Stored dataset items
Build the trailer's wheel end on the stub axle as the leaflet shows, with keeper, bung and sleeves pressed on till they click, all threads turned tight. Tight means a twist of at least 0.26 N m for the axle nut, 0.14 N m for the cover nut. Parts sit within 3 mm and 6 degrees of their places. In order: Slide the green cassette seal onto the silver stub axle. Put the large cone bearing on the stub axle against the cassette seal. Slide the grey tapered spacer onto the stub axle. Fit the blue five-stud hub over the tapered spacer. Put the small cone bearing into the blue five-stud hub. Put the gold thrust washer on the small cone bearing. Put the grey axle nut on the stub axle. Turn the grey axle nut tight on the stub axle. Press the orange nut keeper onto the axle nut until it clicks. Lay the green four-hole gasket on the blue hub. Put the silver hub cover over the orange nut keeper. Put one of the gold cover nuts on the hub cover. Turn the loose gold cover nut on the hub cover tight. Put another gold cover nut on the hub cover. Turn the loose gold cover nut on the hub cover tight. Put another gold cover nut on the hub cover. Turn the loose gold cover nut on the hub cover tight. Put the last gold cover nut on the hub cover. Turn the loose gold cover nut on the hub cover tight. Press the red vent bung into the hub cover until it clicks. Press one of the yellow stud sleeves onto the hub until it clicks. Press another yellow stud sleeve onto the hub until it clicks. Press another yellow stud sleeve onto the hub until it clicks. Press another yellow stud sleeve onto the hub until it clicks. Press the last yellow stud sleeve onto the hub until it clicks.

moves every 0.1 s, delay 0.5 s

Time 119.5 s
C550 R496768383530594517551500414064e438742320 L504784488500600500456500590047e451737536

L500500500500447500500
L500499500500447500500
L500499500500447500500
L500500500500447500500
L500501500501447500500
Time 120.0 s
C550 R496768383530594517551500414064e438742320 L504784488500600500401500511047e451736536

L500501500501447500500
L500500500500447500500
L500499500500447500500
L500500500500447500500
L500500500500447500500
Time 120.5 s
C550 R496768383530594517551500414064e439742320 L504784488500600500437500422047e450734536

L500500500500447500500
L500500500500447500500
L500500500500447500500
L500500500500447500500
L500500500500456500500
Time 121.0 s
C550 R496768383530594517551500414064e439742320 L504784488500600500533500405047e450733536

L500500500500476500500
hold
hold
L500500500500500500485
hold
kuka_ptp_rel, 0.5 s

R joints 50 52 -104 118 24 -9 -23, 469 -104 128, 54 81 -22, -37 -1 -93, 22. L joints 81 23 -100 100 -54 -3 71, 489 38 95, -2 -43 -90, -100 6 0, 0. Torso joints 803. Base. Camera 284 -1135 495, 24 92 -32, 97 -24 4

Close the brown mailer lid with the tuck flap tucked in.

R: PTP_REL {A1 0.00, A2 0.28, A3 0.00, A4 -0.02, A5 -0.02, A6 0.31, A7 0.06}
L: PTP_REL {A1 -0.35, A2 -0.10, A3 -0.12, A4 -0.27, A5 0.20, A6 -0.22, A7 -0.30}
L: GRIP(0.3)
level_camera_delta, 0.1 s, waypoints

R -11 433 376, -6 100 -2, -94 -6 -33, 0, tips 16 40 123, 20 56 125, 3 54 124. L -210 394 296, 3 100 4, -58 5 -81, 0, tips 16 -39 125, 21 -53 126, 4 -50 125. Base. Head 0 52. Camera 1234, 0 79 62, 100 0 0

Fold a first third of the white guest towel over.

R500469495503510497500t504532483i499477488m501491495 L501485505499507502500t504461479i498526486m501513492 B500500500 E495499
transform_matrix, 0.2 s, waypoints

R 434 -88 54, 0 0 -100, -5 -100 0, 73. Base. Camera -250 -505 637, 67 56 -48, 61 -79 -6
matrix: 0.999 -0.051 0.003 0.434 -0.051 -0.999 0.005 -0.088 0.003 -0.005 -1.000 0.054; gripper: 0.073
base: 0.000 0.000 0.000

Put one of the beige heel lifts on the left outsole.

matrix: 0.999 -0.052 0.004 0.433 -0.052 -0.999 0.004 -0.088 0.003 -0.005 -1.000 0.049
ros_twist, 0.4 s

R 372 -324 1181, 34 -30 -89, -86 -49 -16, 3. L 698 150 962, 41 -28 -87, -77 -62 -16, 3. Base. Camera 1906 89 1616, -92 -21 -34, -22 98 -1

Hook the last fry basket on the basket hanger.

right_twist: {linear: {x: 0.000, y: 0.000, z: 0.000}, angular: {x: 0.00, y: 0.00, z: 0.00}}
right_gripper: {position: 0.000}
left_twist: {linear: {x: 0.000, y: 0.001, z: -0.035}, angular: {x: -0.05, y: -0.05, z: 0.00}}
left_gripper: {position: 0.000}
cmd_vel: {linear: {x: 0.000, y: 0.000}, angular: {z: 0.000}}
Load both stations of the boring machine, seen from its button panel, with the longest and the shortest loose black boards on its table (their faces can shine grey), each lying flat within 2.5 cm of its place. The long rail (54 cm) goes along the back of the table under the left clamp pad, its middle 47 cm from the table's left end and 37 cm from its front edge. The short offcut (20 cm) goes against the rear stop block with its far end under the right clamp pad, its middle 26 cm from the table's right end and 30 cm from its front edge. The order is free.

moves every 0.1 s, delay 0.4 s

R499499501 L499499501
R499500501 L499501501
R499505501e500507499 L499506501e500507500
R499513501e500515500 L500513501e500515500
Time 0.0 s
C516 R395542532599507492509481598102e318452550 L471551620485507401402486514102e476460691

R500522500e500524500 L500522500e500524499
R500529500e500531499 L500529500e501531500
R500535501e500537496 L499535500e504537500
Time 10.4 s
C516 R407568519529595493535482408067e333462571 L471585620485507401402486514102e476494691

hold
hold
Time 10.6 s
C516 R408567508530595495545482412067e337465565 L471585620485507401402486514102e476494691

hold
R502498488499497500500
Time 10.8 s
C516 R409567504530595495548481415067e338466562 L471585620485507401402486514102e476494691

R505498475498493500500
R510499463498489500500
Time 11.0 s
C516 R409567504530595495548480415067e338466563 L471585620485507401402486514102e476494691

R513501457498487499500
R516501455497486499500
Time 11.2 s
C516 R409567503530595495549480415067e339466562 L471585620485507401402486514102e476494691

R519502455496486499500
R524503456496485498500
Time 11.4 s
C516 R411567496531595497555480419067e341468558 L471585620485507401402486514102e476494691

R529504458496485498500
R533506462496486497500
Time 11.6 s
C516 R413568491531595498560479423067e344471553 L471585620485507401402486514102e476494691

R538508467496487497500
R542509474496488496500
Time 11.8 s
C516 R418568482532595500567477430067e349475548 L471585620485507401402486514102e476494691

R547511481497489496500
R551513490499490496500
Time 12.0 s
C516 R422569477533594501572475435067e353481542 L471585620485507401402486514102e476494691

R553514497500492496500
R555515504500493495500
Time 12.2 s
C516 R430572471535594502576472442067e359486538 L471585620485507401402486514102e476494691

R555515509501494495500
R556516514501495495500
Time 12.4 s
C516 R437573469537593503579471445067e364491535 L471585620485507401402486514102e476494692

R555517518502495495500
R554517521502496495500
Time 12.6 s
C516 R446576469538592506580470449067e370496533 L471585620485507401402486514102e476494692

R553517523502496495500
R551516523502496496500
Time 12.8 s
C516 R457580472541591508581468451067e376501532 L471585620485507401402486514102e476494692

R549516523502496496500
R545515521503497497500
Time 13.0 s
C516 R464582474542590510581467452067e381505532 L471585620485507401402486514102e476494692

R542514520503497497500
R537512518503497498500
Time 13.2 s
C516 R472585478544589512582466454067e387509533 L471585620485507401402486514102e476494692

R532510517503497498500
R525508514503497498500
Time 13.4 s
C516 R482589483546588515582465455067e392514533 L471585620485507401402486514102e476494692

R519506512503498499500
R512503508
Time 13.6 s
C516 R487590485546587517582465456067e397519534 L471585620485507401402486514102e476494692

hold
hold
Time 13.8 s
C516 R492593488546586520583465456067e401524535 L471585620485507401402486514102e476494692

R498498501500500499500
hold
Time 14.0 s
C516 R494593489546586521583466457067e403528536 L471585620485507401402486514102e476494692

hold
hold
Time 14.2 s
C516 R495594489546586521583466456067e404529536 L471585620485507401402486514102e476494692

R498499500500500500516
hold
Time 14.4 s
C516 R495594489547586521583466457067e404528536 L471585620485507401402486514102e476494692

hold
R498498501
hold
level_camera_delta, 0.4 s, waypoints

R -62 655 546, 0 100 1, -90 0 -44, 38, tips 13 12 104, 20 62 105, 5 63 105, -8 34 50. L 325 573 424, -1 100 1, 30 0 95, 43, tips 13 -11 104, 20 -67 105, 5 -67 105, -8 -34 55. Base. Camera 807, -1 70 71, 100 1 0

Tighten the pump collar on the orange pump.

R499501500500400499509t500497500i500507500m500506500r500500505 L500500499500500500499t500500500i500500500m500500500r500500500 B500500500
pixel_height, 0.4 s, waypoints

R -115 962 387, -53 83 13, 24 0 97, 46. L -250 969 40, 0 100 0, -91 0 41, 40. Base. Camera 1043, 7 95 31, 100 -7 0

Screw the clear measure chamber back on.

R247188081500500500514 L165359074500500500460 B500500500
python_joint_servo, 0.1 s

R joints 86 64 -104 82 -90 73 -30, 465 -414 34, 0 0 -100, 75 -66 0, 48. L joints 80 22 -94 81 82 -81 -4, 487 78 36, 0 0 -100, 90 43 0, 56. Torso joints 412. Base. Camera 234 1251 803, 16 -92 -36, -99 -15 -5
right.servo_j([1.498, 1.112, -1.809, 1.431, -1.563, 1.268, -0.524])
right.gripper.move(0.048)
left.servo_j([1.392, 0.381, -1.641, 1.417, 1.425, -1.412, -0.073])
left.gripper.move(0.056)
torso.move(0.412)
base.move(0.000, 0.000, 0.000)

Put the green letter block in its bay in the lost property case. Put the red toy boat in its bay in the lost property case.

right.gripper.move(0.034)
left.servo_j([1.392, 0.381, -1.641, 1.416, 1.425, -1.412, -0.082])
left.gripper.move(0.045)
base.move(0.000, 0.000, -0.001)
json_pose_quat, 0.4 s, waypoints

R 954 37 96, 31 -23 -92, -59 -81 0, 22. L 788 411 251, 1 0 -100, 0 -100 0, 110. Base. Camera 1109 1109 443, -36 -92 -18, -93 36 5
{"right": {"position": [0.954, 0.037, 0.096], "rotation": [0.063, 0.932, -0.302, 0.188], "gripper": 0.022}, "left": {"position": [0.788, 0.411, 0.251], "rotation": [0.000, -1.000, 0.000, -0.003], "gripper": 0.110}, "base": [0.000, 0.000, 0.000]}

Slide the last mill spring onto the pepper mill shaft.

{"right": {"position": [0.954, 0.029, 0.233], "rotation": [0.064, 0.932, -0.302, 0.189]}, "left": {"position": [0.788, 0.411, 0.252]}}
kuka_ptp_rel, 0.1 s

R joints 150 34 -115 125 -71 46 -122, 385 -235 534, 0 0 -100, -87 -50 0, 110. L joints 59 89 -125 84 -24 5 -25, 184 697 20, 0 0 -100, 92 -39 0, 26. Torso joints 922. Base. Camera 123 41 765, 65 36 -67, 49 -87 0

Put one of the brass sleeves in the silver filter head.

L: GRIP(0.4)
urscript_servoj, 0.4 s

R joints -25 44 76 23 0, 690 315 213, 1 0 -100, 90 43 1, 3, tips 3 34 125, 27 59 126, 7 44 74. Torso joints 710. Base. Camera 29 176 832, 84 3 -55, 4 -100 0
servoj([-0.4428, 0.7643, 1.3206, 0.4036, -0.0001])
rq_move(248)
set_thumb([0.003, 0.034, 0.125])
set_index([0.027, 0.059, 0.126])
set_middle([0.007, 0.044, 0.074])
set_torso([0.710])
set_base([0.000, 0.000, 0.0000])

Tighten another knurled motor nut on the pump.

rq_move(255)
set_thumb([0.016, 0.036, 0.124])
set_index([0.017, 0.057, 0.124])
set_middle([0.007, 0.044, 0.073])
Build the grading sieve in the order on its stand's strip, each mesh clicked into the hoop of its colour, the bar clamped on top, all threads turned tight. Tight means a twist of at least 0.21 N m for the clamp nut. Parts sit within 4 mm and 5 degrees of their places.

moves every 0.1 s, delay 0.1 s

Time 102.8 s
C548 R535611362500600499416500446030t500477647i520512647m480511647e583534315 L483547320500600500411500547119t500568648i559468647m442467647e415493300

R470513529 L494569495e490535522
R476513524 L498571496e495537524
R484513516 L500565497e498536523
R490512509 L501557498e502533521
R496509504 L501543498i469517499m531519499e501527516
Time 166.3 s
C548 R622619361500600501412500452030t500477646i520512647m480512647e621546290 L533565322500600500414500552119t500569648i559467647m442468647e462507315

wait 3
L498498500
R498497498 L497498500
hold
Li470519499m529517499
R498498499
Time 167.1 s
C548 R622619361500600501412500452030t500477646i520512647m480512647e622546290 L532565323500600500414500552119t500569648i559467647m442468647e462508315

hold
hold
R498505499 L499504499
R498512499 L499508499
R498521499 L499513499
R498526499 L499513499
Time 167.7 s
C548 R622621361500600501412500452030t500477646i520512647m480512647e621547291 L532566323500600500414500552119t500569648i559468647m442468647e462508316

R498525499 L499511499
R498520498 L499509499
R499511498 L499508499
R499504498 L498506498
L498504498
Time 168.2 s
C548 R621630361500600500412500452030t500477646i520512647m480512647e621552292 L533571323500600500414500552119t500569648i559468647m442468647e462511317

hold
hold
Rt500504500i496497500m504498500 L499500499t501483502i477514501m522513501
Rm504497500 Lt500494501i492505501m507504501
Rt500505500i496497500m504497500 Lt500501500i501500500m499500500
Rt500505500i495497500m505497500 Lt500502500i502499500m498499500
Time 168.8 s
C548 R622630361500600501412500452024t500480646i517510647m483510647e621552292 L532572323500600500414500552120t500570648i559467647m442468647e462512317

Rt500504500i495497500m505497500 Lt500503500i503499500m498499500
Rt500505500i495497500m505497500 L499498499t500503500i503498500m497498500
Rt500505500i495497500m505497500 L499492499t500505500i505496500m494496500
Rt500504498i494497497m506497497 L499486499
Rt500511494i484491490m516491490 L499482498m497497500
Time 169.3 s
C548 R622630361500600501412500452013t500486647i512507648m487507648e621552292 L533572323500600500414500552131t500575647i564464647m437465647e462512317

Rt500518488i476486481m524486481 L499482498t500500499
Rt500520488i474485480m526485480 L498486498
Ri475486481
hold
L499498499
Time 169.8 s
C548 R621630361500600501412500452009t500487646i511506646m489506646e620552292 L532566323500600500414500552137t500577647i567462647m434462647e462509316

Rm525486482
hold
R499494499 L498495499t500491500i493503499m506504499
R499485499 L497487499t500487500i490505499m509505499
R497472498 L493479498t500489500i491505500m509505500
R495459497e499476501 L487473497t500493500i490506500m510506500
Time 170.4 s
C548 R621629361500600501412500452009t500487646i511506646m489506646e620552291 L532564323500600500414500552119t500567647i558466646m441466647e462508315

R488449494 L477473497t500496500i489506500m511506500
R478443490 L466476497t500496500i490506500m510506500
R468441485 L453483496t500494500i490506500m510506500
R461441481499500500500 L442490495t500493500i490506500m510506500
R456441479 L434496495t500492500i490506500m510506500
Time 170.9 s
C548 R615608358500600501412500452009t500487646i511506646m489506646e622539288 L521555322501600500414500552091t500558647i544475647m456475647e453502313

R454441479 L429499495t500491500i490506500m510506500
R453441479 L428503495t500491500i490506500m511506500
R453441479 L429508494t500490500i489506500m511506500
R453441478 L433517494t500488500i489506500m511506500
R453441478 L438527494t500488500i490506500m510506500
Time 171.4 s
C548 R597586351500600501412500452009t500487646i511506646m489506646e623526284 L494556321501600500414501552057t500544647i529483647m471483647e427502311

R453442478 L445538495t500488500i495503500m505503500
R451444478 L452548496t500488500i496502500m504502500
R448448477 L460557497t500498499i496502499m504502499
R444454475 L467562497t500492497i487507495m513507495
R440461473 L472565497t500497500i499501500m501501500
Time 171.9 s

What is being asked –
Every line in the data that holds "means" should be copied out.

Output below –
Build the trailer's wheel end on the stub axle as the leaflet shows, with keeper, bung and sleeves pressed on till they click, all threads turned tight. Tight means a twist of at least 0.26 N m for the axle nut, 0.14 N m for the cover nut. Parts sit within 3 mm and 6 degrees of their places. In order: Slide the green cassette seal onto the silver stub axle. Put the large cone bearing on the stub axle against the cassette seal. Slide the grey tapered spacer onto the stub axle. Fit the blue five-stud hub over the tapered spacer. Put the small cone bearing into the blue five-stud hub. Put the gold thrust washer on the small cone bearing. Put the grey axle nut on the stub axle. Turn the grey axle nut tight on the stub axle. Press the orange nut keeper onto the axle nut until it clicks. Lay the green four-hole gasket on the blue hub. Put the silver hub cover over the orange nut keeper. Put one of the gold cover nuts on the hub cover. Turn the loose gold cover nut on the hub cover tight. Put another gold cover nut on the hub cover. Turn the loose gold cover nut on the hub cover tight. Put another gold cover nut on the hub cover. Turn the loose gold cover nut on the hub cover tight. Put the last gold cover nut on the hub cover. Turn the loose gold cover nut on the hub cover tight. Press the red vent bung into the hub cover until it clicks. Press one of the yellow stud sleeves onto the hub until it clicks. Press another yellow stud sleeve onto the hub until it clicks. Press another yellow stud sleeve onto the hub until it clicks. Press another yellow stud sleeve onto the hub until it clicks. Press the last yellow stud sleeve onto the hub until it clicks.
Build the grading sieve in the order on its stand's strip, each mesh clicked into the hoop of its colour, the bar clamped on top, all threads turned tight. Tight means a twist of at least 0.21 N m for the clamp nut. Parts sit within 4 mm and 5 degrees of their places.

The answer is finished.